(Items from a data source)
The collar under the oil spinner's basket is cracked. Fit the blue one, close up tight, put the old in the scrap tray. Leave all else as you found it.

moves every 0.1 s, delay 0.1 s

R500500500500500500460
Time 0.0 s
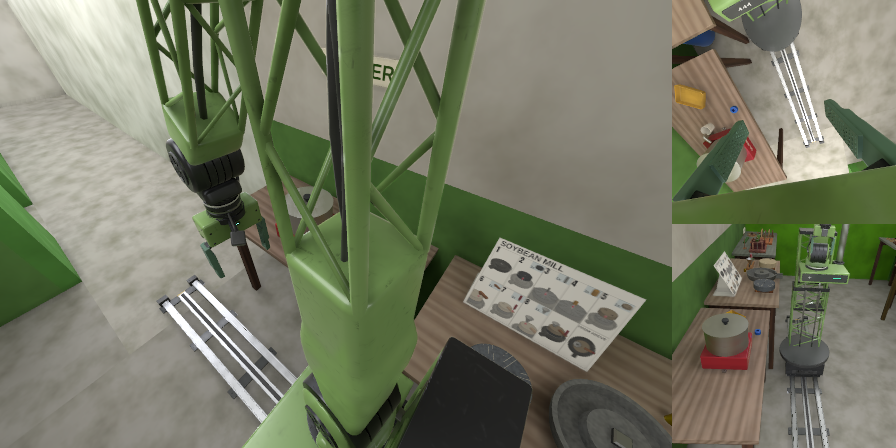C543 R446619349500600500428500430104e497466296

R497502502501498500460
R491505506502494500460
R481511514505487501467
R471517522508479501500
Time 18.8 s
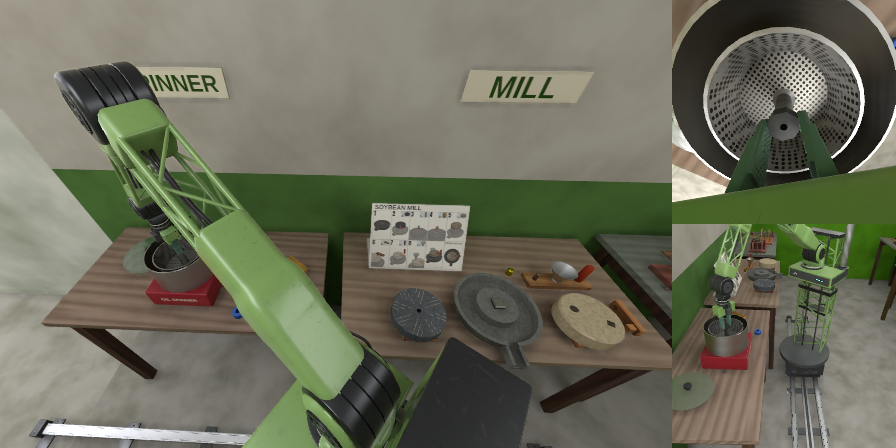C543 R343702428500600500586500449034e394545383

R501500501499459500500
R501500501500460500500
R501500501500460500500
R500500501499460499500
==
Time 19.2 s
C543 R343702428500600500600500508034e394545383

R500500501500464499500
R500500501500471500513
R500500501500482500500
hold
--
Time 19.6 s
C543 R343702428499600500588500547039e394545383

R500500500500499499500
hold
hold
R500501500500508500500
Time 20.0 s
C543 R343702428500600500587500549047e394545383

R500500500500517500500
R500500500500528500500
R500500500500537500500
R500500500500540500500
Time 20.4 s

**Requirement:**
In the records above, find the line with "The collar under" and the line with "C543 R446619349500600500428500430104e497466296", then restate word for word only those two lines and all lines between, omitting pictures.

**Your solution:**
The collar under the oil spinner's basket is cracked. Fit the blue one, close up tight, put the old in the scrap tray. Leave all else as you found it.

moves every 0.1 s, delay 0.1 s

R500500500500500500460
Time 0.0 s
C543 R446619349500600500428500430104e497466296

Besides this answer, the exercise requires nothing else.